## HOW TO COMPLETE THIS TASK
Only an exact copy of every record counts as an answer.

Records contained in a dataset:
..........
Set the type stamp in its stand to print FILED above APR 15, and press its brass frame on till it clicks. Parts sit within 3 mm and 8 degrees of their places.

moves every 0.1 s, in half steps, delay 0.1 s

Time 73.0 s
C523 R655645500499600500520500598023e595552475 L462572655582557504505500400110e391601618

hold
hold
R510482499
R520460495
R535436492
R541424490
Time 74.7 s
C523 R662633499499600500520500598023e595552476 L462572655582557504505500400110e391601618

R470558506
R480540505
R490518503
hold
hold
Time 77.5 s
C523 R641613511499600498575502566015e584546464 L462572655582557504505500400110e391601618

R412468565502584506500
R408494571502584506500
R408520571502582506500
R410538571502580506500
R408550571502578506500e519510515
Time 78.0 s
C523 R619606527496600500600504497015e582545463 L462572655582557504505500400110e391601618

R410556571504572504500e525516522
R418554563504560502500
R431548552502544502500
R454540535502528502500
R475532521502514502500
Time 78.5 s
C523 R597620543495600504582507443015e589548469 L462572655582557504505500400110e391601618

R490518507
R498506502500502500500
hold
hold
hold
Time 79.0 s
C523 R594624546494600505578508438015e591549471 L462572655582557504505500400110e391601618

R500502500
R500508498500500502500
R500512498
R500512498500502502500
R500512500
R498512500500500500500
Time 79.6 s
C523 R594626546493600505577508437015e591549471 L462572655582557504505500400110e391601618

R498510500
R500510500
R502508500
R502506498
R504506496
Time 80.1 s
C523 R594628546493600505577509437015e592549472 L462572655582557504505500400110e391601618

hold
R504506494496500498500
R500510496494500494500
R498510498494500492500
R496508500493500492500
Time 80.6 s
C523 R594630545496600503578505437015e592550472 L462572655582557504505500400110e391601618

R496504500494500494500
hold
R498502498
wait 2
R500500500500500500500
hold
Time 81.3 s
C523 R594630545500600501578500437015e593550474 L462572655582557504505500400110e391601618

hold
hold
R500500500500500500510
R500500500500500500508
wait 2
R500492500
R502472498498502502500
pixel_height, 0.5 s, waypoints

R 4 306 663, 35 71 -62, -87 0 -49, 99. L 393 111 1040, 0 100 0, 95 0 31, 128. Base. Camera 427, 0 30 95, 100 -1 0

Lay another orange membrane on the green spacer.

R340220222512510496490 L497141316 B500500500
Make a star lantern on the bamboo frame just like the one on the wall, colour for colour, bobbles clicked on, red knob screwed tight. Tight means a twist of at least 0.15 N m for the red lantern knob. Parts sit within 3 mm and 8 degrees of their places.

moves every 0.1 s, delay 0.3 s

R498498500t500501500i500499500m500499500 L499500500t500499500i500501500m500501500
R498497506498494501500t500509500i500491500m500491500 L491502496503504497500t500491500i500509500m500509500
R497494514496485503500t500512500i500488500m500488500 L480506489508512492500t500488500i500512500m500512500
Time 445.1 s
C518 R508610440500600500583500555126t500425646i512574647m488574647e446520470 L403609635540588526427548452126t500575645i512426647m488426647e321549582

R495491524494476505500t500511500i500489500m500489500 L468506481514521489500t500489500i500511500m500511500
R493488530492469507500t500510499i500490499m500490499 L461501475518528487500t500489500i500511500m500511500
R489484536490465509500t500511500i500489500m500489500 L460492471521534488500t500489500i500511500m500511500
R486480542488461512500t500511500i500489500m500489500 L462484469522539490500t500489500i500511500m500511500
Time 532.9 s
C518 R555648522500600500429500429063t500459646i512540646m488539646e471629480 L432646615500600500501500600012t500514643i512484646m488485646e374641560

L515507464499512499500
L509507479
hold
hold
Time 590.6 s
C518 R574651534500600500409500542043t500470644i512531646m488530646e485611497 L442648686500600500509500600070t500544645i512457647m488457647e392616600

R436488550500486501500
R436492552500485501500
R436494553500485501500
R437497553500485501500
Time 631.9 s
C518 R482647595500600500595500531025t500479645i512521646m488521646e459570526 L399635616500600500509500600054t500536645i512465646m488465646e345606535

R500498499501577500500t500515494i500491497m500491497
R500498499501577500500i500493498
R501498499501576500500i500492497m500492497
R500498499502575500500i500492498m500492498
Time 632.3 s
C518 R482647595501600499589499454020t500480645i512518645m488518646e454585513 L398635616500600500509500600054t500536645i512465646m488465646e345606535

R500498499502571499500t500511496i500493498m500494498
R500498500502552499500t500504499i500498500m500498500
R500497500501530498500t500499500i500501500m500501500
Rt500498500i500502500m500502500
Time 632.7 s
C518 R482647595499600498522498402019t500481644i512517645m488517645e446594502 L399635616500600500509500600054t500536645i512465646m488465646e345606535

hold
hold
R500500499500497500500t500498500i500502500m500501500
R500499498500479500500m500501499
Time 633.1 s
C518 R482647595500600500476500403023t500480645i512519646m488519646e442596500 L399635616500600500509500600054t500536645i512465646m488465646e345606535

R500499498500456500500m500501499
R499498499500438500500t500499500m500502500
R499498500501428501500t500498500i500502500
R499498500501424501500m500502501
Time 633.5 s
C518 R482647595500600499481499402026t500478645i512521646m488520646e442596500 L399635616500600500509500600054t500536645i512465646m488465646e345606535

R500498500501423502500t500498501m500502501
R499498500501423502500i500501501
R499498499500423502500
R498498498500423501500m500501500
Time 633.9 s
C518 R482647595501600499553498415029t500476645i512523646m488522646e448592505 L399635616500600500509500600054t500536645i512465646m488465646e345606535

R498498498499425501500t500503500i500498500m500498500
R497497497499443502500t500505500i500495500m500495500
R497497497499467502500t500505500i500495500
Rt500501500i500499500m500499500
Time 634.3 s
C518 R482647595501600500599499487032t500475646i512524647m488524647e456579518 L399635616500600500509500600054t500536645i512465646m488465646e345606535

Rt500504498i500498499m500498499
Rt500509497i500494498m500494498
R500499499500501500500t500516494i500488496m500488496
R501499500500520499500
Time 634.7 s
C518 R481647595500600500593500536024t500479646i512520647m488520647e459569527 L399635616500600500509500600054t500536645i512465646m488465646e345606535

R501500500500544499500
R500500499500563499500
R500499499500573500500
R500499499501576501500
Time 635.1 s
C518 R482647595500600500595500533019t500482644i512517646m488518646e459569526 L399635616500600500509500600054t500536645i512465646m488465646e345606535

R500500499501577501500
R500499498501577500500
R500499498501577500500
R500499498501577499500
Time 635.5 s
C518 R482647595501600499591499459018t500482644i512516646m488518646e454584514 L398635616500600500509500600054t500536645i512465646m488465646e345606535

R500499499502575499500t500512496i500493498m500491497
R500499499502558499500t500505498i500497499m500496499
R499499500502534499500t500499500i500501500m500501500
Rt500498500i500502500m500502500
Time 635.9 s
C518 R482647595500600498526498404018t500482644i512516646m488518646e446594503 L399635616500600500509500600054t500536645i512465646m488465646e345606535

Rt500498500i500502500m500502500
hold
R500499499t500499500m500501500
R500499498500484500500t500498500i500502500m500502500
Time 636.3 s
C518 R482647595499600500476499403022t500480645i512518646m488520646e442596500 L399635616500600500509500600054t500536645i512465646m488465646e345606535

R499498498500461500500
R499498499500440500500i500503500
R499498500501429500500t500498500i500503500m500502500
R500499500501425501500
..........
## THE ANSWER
Set the type stamp in its stand to print FILED above APR 15, and press its brass frame on till it clicks. Parts sit within 3 mm and 8 degrees of their places.

moves every 0.1 s, in half steps, delay 0.1 s

Time 73.0 s
C523 R655645500499600500520500598023e595552475 L462572655582557504505500400110e391601618

hold
hold
R510482499
R520460495
R535436492
R541424490
Time 74.7 s
C523 R662633499499600500520500598023e595552476 L462572655582557504505500400110e391601618

R470558506
R480540505
R490518503
hold
hold
Time 77.5 s
C523 R641613511499600498575502566015e584546464 L462572655582557504505500400110e391601618

R412468565502584506500
R408494571502584506500
R408520571502582506500
R410538571502580506500
R408550571502578506500e519510515
Time 78.0 s
C523 R619606527496600500600504497015e582545463 L462572655582557504505500400110e391601618

R410556571504572504500e525516522
R418554563504560502500
R431548552502544502500
R454540535502528502500
R475532521502514502500
Time 78.5 s
C523 R597620543495600504582507443015e589548469 L462572655582557504505500400110e391601618

R490518507
R498506502500502500500
hold
hold
hold
Time 79.0 s
C523 R594624546494600505578508438015e591549471 L462572655582557504505500400110e391601618

R500502500
R500508498500500502500
R500512498
R500512498500502502500
R500512500
R498512500500500500500
Time 79.6 s
C523 R594626546493600505577508437015e591549471 L462572655582557504505500400110e391601618

R498510500
R500510500
R502508500
R502506498
R504506496
Time 80.1 s
C523 R594628546493600505577509437015e592549472 L462572655582557504505500400110e391601618

hold
R504506494496500498500
R500510496494500494500
R498510498494500492500
R496508500493500492500
Time 80.6 s
C523 R594630545496600503578505437015e592550472 L462572655582557504505500400110e391601618

R496504500494500494500
hold
R498502498
wait 2
R500500500500500500500
hold
Time 81.3 s
C523 R594630545500600501578500437015e593550474 L462572655582557504505500400110e391601618

hold
hold
R500500500500500500510
R500500500500500500508
wait 2
R500492500
R502472498498502502500
pixel_height, 0.5 s, waypoints

R 4 306 663, 35 71 -62, -87 0 -49, 99. L 393 111 1040, 0 100 0, 95 0 31, 128. Base. Camera 427, 0 30 95, 100 -1 0

Lay another orange membrane on the green spacer.

R340220222512510496490 L497141316 B500500500
Make a star lantern on the bamboo frame just like the one on the wall, colour for colour, bobbles clicked on, red knob screwed tight. Tight means a twist of at least 0.15 N m for the red lantern knob. Parts sit within 3 mm and 8 degrees of their places.

moves every 0.1 s, delay 0.3 s

R498498500t500501500i500499500m500499500 L499500500t500499500i500501500m500501500
R498497506498494501500t500509500i500491500m500491500 L491502496503504497500t500491500i500509500m500509500
R497494514496485503500t500512500i500488500m500488500 L480506489508512492500t500488500i500512500m500512500
Time 445.1 s
C518 R508610440500600500583500555126t500425646i512574647m488574647e446520470 L403609635540588526427548452126t500575645i512426647m488426647e321549582

R495491524494476505500t500511500i500489500m500489500 L468506481514521489500t500489500i500511500m500511500
R493488530492469507500t500510499i500490499m500490499 L461501475518528487500t500489500i500511500m500511500
R489484536490465509500t500511500i500489500m500489500 L460492471521534488500t500489500i500511500m500511500
R486480542488461512500t500511500i500489500m500489500 L462484469522539490500t500489500i500511500m500511500
Time 532.9 s
C518 R555648522500600500429500429063t500459646i512540646m488539646e471629480 L432646615500600500501500600012t500514643i512484646m488485646e374641560

L515507464499512499500
L509507479
hold
hold
Time 590.6 s
C518 R574651534500600500409500542043t500470644i512531646m488530646e485611497 L442648686500600500509500600070t500544645i512457647m488457647e392616600

R436488550500486501500
R436492552500485501500
R436494553500485501500
R437497553500485501500
Time 631.9 s
C518 R482647595500600500595500531025t500479645i512521646m488521646e459570526 L399635616500600500509500600054t500536645i512465646m488465646e345606535

R500498499501577500500t500515494i500491497m500491497
R500498499501577500500i500493498
R501498499501576500500i500492497m500492497
R500498499502575500500i500492498m500492498
Time 632.3 s
C518 R482647595501600499589499454020t500480645i512518645m488518646e454585513 L398635616500600500509500600054t500536645i512465646m488465646e345606535

R500498499502571499500t500511496i500493498m500494498
R500498500502552499500t500504499i500498500m500498500
R500497500501530498500t500499500i500501500m500501500
Rt500498500i500502500m500502500
Time 632.7 s
C518 R482647595499600498522498402019t500481644i512517645m488517645e446594502 L399635616500600500509500600054t500536645i512465646m488465646e345606535

hold
hold
R500500499500497500500t500498500i500502500m500501500
R500499498500479500500m500501499
Time 633.1 s
C518 R482647595500600500476500403023t500480645i512519646m488519646e442596500 L399635616500600500509500600054t500536645i512465646m488465646e345606535

R500499498500456500500m500501499
R499498499500438500500t500499500m500502500
R499498500501428501500t500498500i500502500
R499498500501424501500m500502501
Time 633.5 s
C518 R482647595500600499481499402026t500478645i512521646m488520646e442596500 L399635616500600500509500600054t500536645i512465646m488465646e345606535

R500498500501423502500t500498501m500502501
R499498500501423502500i500501501
R499498499500423502500
R498498498500423501500m500501500
Time 633.9 s
C518 R482647595501600499553498415029t500476645i512523646m488522646e448592505 L399635616500600500509500600054t500536645i512465646m488465646e345606535

R498498498499425501500t500503500i500498500m500498500
R497497497499443502500t500505500i500495500m500495500
R497497497499467502500t500505500i500495500
Rt500501500i500499500m500499500
Time 634.3 s
C518 R482647595501600500599499487032t500475646i512524647m488524647e456579518 L399635616500600500509500600054t500536645i512465646m488465646e345606535

Rt500504498i500498499m500498499
Rt500509497i500494498m500494498
R500499499500501500500t500516494i500488496m500488496
R501499500500520499500
Time 634.7 s
C518 R481647595500600500593500536024t500479646i512520647m488520647e459569527 L399635616500600500509500600054t500536645i512465646m488465646e345606535

R501500500500544499500
R500500499500563499500
R500499499500573500500
R500499499501576501500
Time 635.1 s
C518 R482647595500600500595500533019t500482644i512517646m488518646e459569526 L399635616500600500509500600054t500536645i512465646m488465646e345606535

R500500499501577501500
R500499498501577500500
R500499498501577500500
R500499498501577499500
Time 635.5 s
C518 R482647595501600499591499459018t500482644i512516646m488518646e454584514 L398635616500600500509500600054t500536645i512465646m488465646e345606535

R500499499502575499500t500512496i500493498m500491497
R500499499502558499500t500505498i500497499m500496499
R499499500502534499500t500499500i500501500m500501500
Rt500498500i500502500m500502500
Time 635.9 s
C518 R482647595500600498526498404018t500482644i512516646m488518646e446594503 L399635616500600500509500600054t500536645i512465646m488465646e345606535

Rt500498500i500502500m500502500
hold
R500499499t500499500m500501500
R500499498500484500500t500498500i500502500m500502500
Time 636.3 s
C518 R482647595499600500476499403022t500480645i512518646m488520646e442596500 L399635616500600500509500600054t500536645i512465646m488465646e345606535

R499498498500461500500
R499498499500440500500i500503500
R499498500501429500500t500498500i500503500m500502500
R500499500501425501500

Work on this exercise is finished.